Infection, even in seronegative and otherwise healthy transsexuals is still a risk associated with surgery, especially urological procedures. There are a number of other complications with SRS including difficulty in urination, numbness, fistulas and other problems that deserve more space than we can offer here. However, one potential negative side-effect is worthy of mention: sexual dysfunction.
The jury is still out on the percentage of “sex-change” operations that result in the patient's ability to experience genital pleasure, including orgasm, but the preliminary results are not all that encouraging. In her groundbreaking work Sex Changes: The Politics of Transgenderism lesbian author Pat Califia (who identifies as transgendered, by the way) theorizes that the sexual pleasure of patients is one of the lesser concerns of many SRS surgeons. She suggests that gender doctors' concepts of female sexuality are seriously out of date, and that few of them understand that erotic pleasure is of no minor concern.
Another person who might decide against surgery is the MTF transsexual who “passes” only marginally, who has few employment options, and who supports herself from sexwork.

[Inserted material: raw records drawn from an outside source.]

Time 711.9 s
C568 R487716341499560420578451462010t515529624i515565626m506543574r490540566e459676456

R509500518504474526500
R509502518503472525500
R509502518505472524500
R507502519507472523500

She might be doing herself a grave disservice by removing that part which is her greatest selling point. [I hesitate to call it a marketing tool.] These and many other reasons may compel us to forego SRS.

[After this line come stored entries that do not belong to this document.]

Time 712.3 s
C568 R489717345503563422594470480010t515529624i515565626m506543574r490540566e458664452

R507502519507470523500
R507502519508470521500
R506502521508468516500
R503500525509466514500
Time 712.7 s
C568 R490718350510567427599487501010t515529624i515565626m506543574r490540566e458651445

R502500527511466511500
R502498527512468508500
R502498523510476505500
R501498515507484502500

Perhaps the most intriguing motivation is that of the transsexual (or otherwise transgendered) person who identifies as a “third” or “other”gender. Other self-definitions I've heard include “both,” “neither” and “no” gender. And I've heard these definitions from transsexuals of every surgical status including post-ops, Kate Bornstein being the most notable example. These are people who shun the bipolar gender system, who recognize genders beyond “male” and “female.” In Ms. Bornstein's latest work My Gender Workbook she exhaustively dissects the concepts of gender and proposes an identity of “no gender.” While this topic is far too complex to synopsize here, it is worth noting that Bornstein's gender theory provides a space for non-operative transsexuals to reconcile their “discordant” genitalia and gender identity, a refuge from a gender system that would force them—all of us, trans and non alike—into one of two pigeonholes.

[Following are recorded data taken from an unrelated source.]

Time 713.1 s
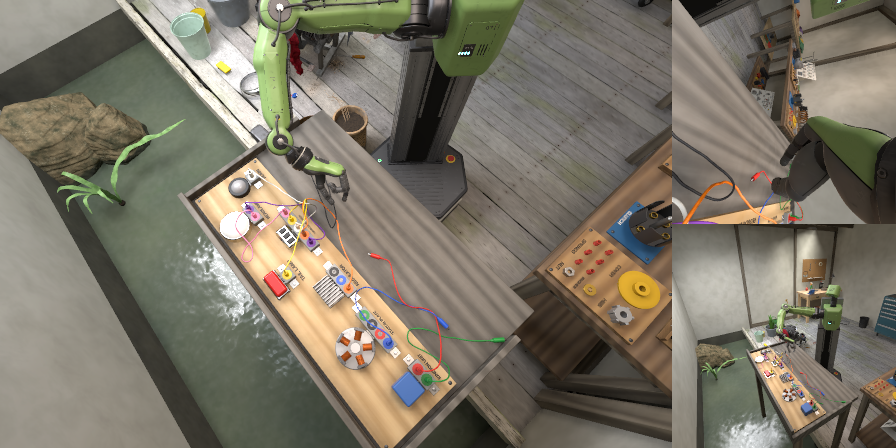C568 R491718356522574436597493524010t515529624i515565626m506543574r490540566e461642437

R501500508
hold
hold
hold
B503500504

There are so many ramifications of SRS it is impossible to delve very deeply within a few thousand words. Obviously there are consequences both positive and negative to obtaining surgery and, conversely, to not. Many transsexuals claim SRS as an absolute need, and some would even deny the identity of “transsexual” to non-operatives. For others in our community, surgery is much less important than living in the gender role (or roles) that one prefers. And there are those who have no desire to go under the knife at all, for onw or more of the aforementioned reasons.
The most important thing is for people to have the freedom to choose their own path without imposing their ideas and values on others, and to be able to make their decisions based on their own hearts and minds without another informing them what the “must” or “must not” do. We must be free to identify as we please without being judged and without judging others.
When we can learn to respect each other’s ideas, to agree to disagree on labels, when we can learn to stop fighting within our own community, that's when we can start move forward to our mutual benefit.
Then we may begin the true gender revolution.